Anticipating the opening of "Elizabeth: The Golden Age," the incomparable Cate Blanchett's second outing as the virgin queen, we deal a royal flush of 10 silver-screen depictions of kings and queens.

"Excalibur" (1981)
A gorgeous dream of utopia begun and lost, "Excalibur" hearkens back to that time when all things physical and spiritual depended on the king and queen's connubial bliss. His skull elegantly clasped in shining silver, Merlin's in charge, mostly, as the wily con artist, sorcerer, and quasi-film director (Nicol Williamson) who sets in motion Arthur's conception and rise to power -- so that the green kid (Nigel Terry) and his sweetheart Guinevere (Cherie Lunghi) can advance the cause of civilization in barbaric Britain.

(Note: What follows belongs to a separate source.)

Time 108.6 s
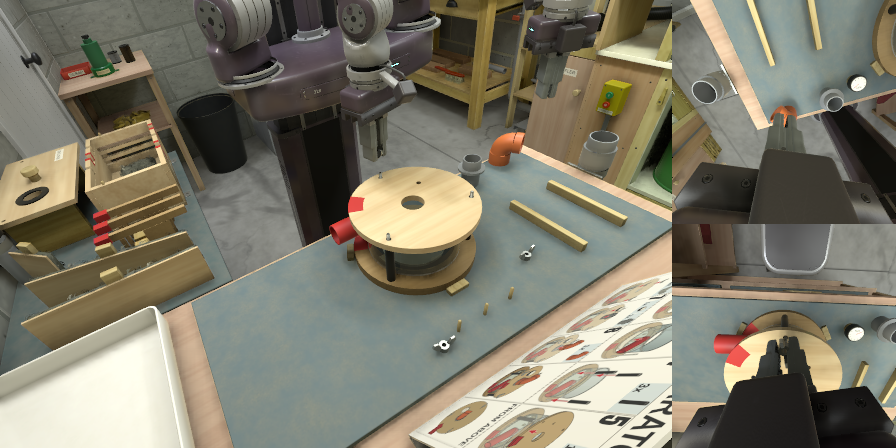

Director John Boorman ("Deliverance," "The General") deftly mixes pagan and Christian symbolism in this eroticized passage from natural love and landscapes into a surreal hell where power-mad Morgana (Helen Mirren, sexually splendiferous) encourages Mordred, the son she got through incest, to slaughter his father Arthur and unhinge the world.

"Alexander Nevsky" (1938)
Sergei Eisenstein's vision of mythic kingship plays more like exultantly epic music (Prokofiev composed the famous score) and archetypal sculpture than moving picture. The 13th-century Teutonic knights who invade and violate Mother Russia are dehumanized, bucket-helmeted kin to the gold-masked Mordred of "Excalibur." They come on like hard-edged Death, the medieval equivalent of panzer divisions. Like King Arthur, Prince Nevsky belongs to the earth: he and his grufty soldiers seem to literally rise up out of the Motherland, a harvest of heroes, and the foreign invaders are swallowed by Russia in the decisive battle on an ice-locked lake. Usually bare-faced, blond Nevsky presents his noble visage to his subjects and the camera as though it were God's gift, a natural-born icon. (Stalin had just signed a non-aggression pact with Hitler, so "Nevsky" was suppressed -- but not for long.)

"Henry V" (1989)
When Laurence Olivier directed and starred in his "Henry V" in 1944, the spectacle of a slacker-prince growing up overnight into a wise, warlike king was just the ticket for an England under Hitler's hammer. At 37, Olivier played his reformed Hal as a brave and urbane model of royalty, a self-possessed leader in Britain's assault on a foreign power. But 28-year-old director-star Kenneth Branagh's Hank Cinq, when first glimpsed lounging on the throne, looks like a tousle-haired tot, cousin to Jimmy Cagney. Hissing snarky orations through thinned lips or bellowing bellicose rants, Branagh's a calculating boy, sadly lacking in charisma. Worse, this princeling's bent on breaking the peace for no good reason -- except that winning an overseas war will prove he's a warrior-king worthy to follow in Dad and Granddad's footsteps. Reportedly, Branagh's "Henry V" aimed to skewer Margaret Thatcher's 1982 Falklands adventure, but so subtle is Shakespeare that the play now reminds us of the feckless scion of a contemporary American dynasty and his improvident foreign war.